Central and East European
Society for Phenomenology

Conference | Paper

The Political and Educational Importance of Phenomenological Reduction in the Light of the Dispute between Paul Natorp and Edmund Husserl

Wojciech Hanuszkiewicz

Thursday 2 December 2021

11:30 - 12:10

Zoom 1-2

The exchange of ideas between Edmund Husserl and Paul Natorp, as Iso Kern showed in his classical study, had a very strong influence on the development of phenomenology. Despite incessant mutual criticism, Husserl gradually approached the solutions proposed by Natorp in his analyses. However, the whole controversy can also be viewed from the reverse perspective. Natorp also took up (in his later works) some important motifs from Husserl’s phenomenology and created, what was hardly recognized, his own variant of the phenomenological reduction, which largely focuses on the political dimension of community life.

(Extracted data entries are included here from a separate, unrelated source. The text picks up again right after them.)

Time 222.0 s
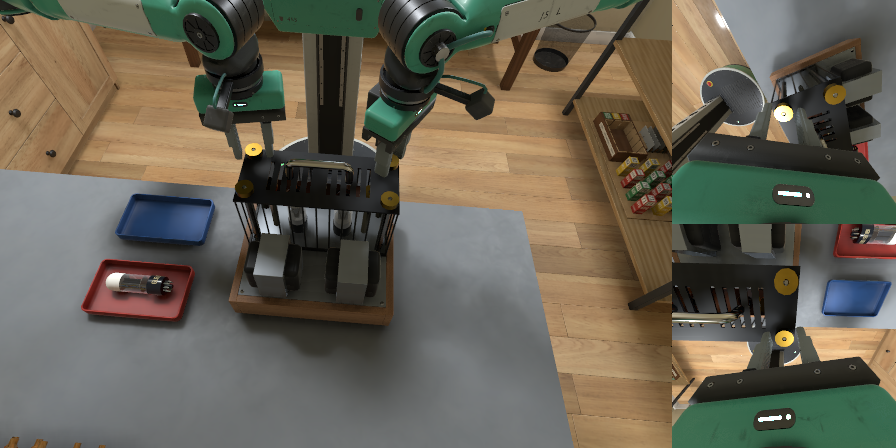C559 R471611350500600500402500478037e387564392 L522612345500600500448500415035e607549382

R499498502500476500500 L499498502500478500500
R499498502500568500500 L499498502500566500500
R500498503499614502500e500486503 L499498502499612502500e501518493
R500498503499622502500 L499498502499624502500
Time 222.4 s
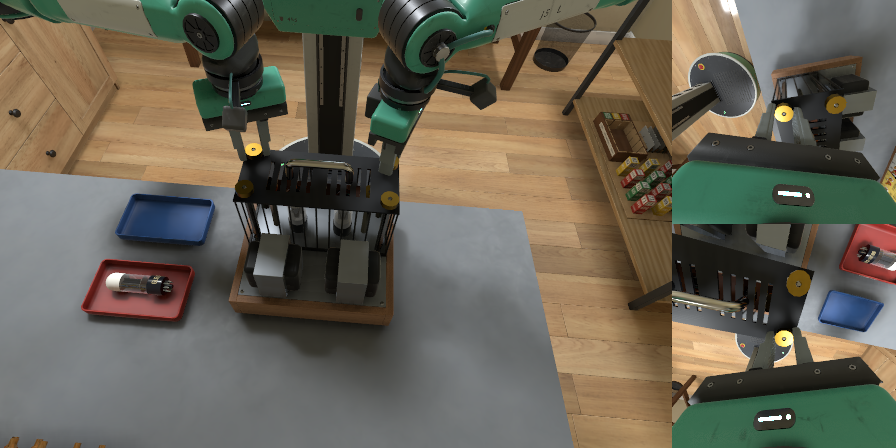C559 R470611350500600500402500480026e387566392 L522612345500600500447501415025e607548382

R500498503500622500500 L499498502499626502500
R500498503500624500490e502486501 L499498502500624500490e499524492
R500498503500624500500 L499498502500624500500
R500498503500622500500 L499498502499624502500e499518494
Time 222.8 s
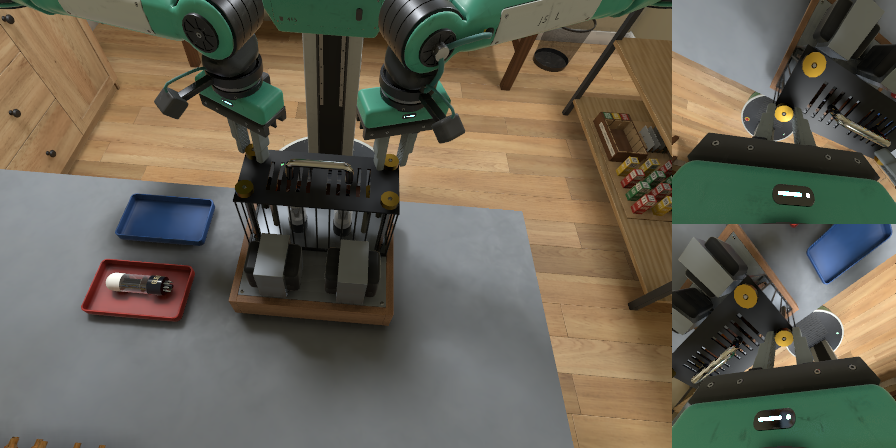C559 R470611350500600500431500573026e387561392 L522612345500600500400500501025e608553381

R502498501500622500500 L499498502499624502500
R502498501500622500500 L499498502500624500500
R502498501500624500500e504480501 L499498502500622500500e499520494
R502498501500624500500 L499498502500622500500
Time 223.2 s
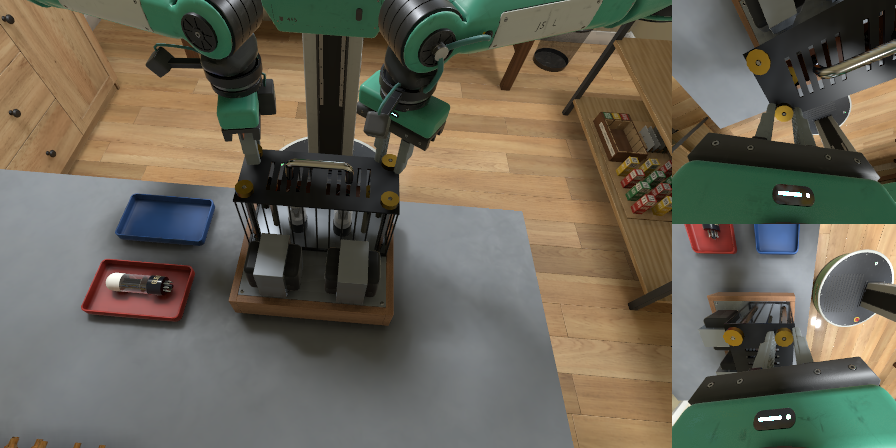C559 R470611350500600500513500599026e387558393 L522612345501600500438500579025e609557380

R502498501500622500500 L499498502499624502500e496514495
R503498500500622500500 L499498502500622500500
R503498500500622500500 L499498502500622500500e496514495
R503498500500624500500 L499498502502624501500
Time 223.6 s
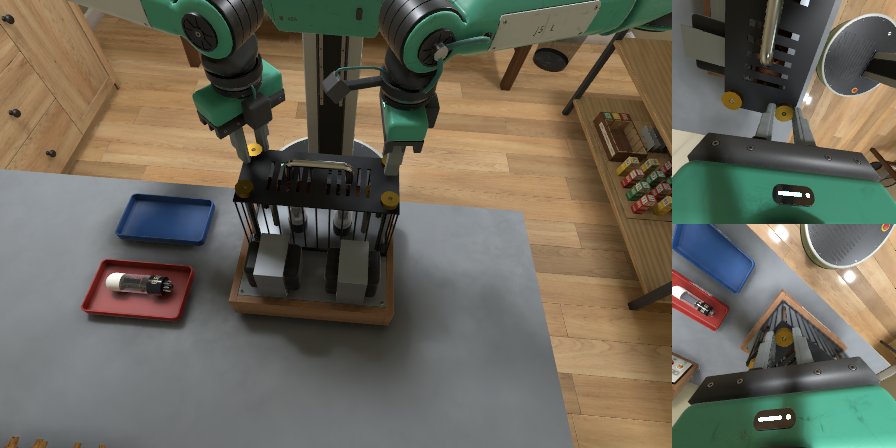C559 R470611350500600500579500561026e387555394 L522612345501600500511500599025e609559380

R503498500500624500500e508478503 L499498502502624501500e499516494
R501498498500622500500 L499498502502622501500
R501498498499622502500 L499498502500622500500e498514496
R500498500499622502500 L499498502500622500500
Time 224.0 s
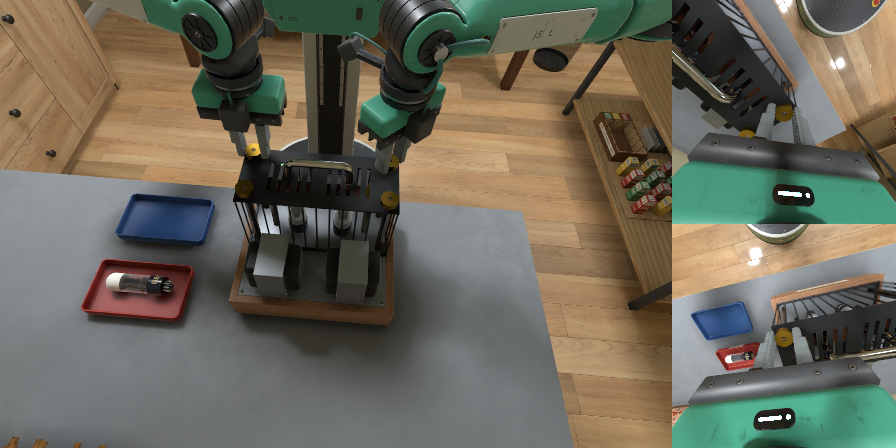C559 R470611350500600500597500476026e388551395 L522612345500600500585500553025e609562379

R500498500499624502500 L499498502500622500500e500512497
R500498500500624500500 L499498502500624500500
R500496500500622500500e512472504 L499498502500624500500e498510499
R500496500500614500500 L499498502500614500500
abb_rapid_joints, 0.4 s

Natorp examines the problem of community life, which was also of great importance for Husserl’s analyses, from the perspective of the working and educational community, because, in his opinion, both work and education constitute original forms of human activity. The main purpose of the presentation is a detailed exposure of this topic.

One of the main points of contention between the two authors is the method of reduction. In his introduction to psychology, Natorp emphasizes that the task of psychology consists in “reducing the mental representation, which has always somehow been objectified, to the immediate nature of consciousness.” The Marburg philosopher understands this reduction to mean the reconstruction of the immediate life of consciousness from the already objectified cultural products (creations). Husserl, on the other hand, tries to switch off the objectified world through phenomenological reduction and to make the life of consciousness accessible as intuitively given. The phenomenologists work—as Husserl wrote in his letter to Natorp dated March 18, 1909—“from below up.” In his review of the Ideas, Natorp criticized the phenomenological category of being-given very sharply. For Natorp, every act of thinking and intuitive perception is an element of the continuous process of objectivation. As a result, the act of intuitive giving—contrary to Husserl’s point of view—is always also the act of objectification.

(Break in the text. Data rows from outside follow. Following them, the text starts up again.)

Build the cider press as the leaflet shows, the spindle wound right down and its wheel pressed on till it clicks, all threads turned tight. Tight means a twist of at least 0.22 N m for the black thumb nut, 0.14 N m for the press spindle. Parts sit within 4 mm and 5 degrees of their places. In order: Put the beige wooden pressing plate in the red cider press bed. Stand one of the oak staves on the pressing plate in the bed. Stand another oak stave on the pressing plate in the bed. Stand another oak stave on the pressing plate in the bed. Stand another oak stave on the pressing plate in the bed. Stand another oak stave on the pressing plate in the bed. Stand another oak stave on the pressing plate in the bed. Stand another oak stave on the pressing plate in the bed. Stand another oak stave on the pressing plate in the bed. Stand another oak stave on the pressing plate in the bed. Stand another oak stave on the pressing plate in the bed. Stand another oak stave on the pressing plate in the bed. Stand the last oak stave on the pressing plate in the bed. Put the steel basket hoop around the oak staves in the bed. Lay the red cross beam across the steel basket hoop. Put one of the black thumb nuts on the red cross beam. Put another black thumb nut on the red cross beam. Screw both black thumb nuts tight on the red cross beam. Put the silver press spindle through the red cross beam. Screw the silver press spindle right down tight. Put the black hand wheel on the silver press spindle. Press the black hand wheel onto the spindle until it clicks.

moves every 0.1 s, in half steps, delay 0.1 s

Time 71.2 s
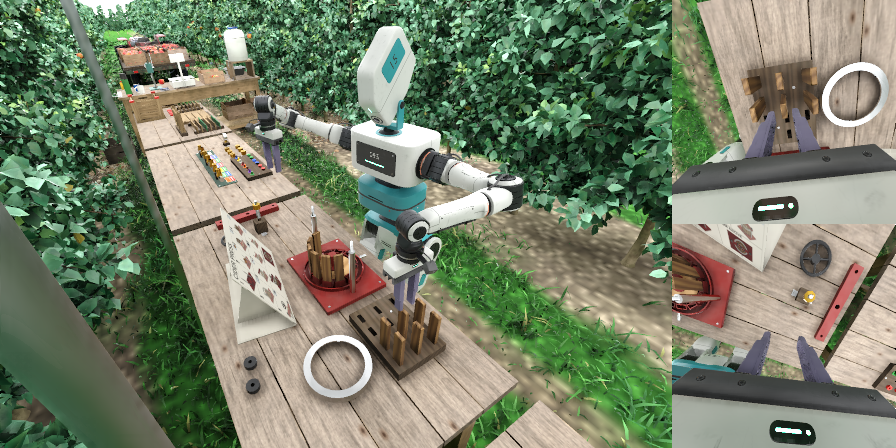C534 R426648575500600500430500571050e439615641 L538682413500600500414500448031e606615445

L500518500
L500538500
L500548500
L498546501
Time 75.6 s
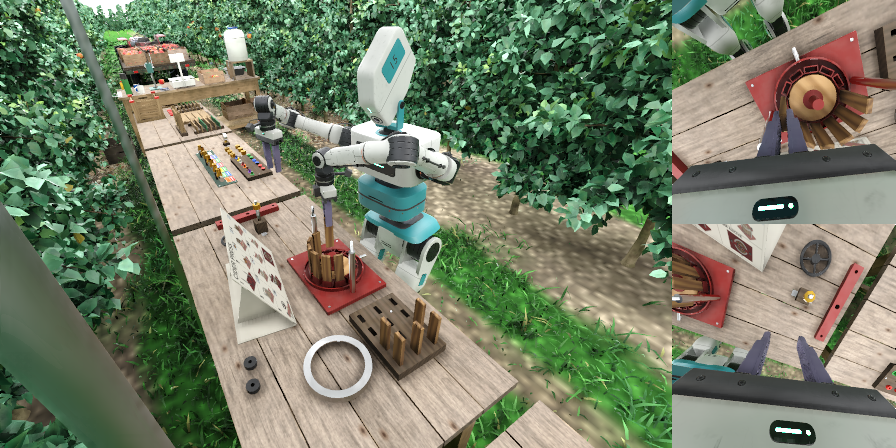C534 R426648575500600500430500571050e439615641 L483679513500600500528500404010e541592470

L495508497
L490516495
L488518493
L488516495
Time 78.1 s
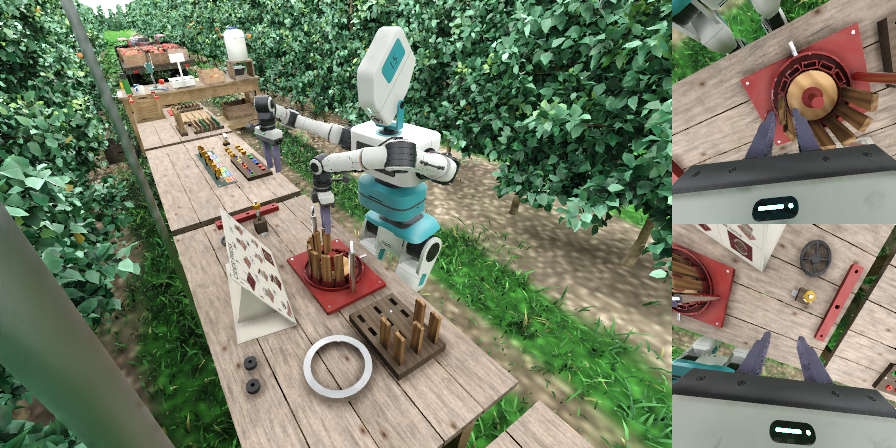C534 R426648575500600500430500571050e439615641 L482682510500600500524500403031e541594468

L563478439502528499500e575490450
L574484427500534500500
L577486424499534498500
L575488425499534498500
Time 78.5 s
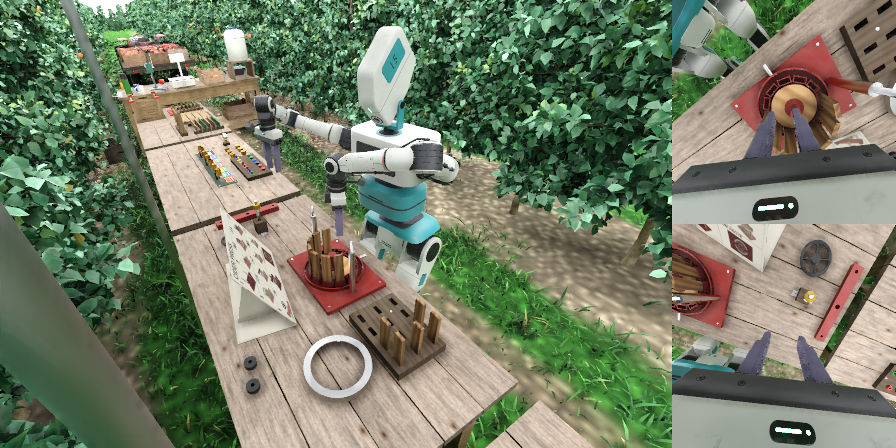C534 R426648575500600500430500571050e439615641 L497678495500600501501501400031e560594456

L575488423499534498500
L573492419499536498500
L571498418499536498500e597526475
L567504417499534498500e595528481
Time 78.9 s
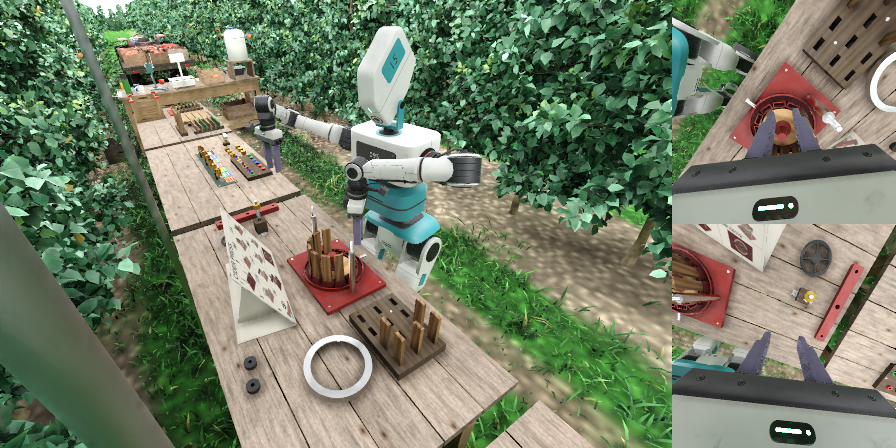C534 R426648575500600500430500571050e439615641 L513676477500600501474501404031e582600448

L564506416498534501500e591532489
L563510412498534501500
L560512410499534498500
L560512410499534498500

In his later works, Natorp did not forego the method of reconstruction. However, he approaches the position of Husserl by exposing the role of the individuated ethos of spontaneous self-education and self-creation within the fraternal working and educational community—especially in Social-Idealism, Lectures on Practical Philosophy, and Philosophical Systematics. This ethos cannot be reconstructed from the objectified laws that are characteristic of the ethics of the ought. Fraternity (solidarity) as an individualized mode of being cannot be carried out from the objectivations of cultural and socio-political life; nevertheless, it can only be grasped in the act of objectification, as a non-objectifiable overall disposition that, as it were, “from below” the rigid objectivations of the social life fulfilled and transformed. The preservation of access to such an overall disposition can be treated as a variant of the phenomenological reduction. The latter is based above all on the change in attitude, in which, as Husserl emphasizes in his Ideas II, “the educational aspect of the phenomenological reduction” also takes place. The educational significance of this change of attitude is that, thanks to it, we learn to grasp the constant transition from the objectifying to the non-objectifying overall disposition to our environment. Only this constant change in our attitudes enables the renewal and reshaping—for the sake of the working and educational community—of the objectivations of economic and socio-political world. From this point of view, we must also explain the educational aspect of phenomenological reduction for the political.